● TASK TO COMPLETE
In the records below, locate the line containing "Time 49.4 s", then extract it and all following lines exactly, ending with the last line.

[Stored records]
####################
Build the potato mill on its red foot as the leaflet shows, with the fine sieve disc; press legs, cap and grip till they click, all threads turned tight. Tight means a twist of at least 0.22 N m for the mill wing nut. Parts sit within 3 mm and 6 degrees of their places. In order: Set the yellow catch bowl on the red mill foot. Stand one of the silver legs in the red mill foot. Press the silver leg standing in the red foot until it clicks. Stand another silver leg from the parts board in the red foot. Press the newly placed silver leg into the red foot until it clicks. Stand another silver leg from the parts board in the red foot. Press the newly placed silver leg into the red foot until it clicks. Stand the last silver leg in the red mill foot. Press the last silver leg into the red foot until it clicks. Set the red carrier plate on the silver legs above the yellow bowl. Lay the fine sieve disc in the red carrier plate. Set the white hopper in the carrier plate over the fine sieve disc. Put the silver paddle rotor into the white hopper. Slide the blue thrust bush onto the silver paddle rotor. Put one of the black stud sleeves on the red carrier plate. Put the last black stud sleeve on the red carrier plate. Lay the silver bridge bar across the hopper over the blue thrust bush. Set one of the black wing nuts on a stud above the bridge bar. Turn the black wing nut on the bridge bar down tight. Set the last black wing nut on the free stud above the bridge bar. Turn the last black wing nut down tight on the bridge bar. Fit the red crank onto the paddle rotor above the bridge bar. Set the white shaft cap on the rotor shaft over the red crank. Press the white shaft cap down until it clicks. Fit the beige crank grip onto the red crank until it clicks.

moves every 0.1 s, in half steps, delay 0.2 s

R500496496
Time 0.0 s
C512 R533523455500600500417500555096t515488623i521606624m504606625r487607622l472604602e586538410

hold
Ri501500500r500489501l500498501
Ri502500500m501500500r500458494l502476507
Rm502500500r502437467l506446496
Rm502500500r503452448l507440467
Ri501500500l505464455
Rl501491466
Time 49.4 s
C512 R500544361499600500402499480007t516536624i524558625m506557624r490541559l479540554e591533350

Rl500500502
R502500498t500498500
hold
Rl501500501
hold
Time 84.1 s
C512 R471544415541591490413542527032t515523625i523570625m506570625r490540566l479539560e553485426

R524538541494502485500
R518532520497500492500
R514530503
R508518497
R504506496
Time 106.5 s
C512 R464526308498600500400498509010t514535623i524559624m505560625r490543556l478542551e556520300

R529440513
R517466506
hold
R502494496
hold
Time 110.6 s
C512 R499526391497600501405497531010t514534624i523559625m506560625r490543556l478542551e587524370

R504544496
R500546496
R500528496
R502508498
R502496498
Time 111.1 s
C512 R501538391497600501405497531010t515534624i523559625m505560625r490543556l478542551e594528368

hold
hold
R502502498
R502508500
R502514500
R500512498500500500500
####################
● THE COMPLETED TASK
Time 49.4 s
C512 R500544361499600500402499480007t516536624i524558625m506557624r490541559l479540554e591533350

Rl500500502
R502500498t500498500
hold
Rl501500501
hold
Time 84.1 s
C512 R471544415541591490413542527032t515523625i523570625m506570625r490540566l479539560e553485426

R524538541494502485500
R518532520497500492500
R514530503
R508518497
R504506496
Time 106.5 s
C512 R464526308498600500400498509010t514535623i524559624m505560625r490543556l478542551e556520300

R529440513
R517466506
hold
R502494496
hold
Time 110.6 s
C512 R499526391497600501405497531010t514534624i523559625m506560625r490543556l478542551e587524370

R504544496
R500546496
R500528496
R502508498
R502496498
Time 111.1 s
C512 R501538391497600501405497531010t515534624i523559625m505560625r490543556l478542551e594528368

hold
hold
R502502498
R502508500
R502514500
R500512498500500500500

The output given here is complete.